Medicine: Mixed Blood

Over two years ago Dr. Arthur G. Schroeder operated on Mrs. Leota Hayden in Chicago's Ravenswood Hospital. After the operation Mrs. Hayden needed a blood transfusion. She had Type IV blood; therefore the donor's blood had to be of the same type. Transfusions of Types I, II, or III blood would clot in her serum, block her circulation.

Dr. Schroeder had tested Mrs. Hayden's brother-in-law, George Mohr, and knew that he had Type IV blood. George Mohr was waiting in the reception room. "Bring in the donor," called Dr. Schroeder to a nurse. The nurse phoned a hospital employe, who ran to the reception room. There, nervously pacing the floor, was Arthur Fuller, Type II, waiting to give a transfusion to his mother. "Come along," said the employe.
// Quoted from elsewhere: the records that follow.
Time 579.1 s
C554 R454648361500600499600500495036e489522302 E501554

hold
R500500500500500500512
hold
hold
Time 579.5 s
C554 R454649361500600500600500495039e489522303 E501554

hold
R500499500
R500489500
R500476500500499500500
Obediently Arthur Fuller trotted down the hall into the operating room. On a table lay a woman, swathed in white sheets, who Arthur Fuller assumed was his mother. Dr. Schroeder assumed that Arthur Fuller was the Type IV donor he wanted. He pumped Arthur Fuller's Type II blood into Mrs. Hayden's Type IV veins. In a few hours she was dead.
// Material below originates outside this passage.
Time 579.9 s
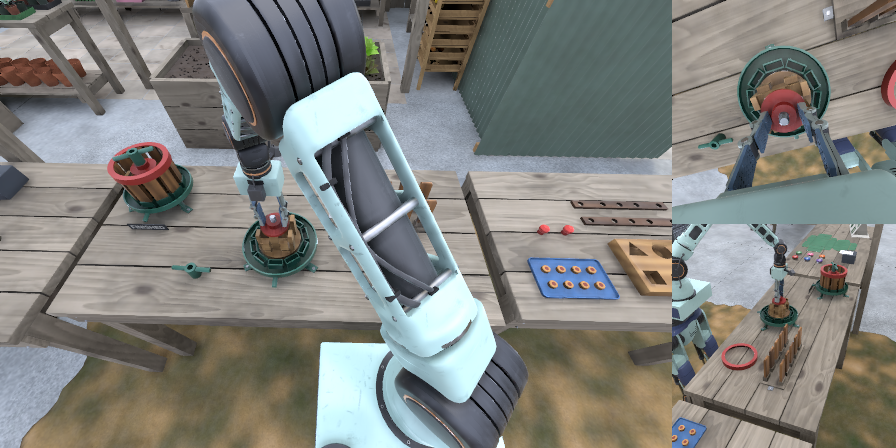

Mrs. Hayden's husband, Fred, brought suit against Dr. Schroeder, demanded damages of $10,000. Last week a Chicago jury decided that whatever negligence there had been was not Dr. Schroeder's, and Widower Hayden lost his case.
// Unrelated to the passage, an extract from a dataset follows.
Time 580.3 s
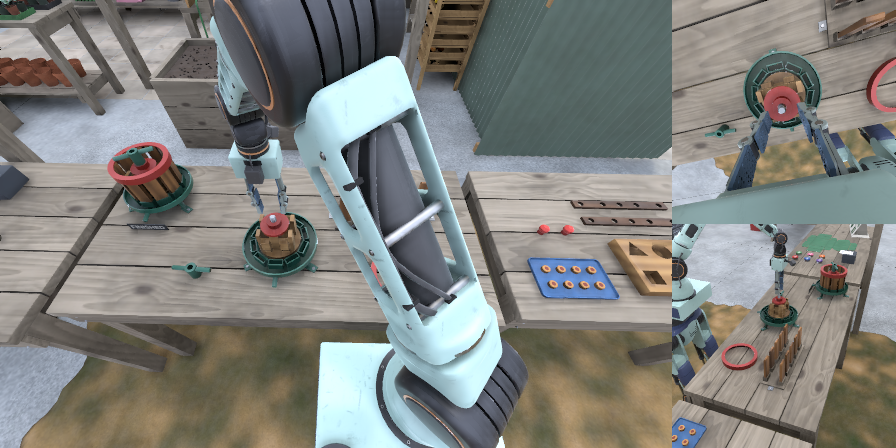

Although thousands of lives are saved each year through blood transfusions, errors in blood typing are not rare. Most of the errors are due to faulty technique and interpretation rather than mistaken identification. In the New England Journal of Medicine last fortnight, Dr. William Dameshek, Harvard blood specialist, remarked that he had seen five serious blood-transfusion accidents in Boston hospitals within the last two years. Blood typing is a delicate process, said he, and too often it is left to "poorly trained medical students, poorly trained interns or technicians. . . ." Dr. Dameshek urged State departments of health to jack up the rules.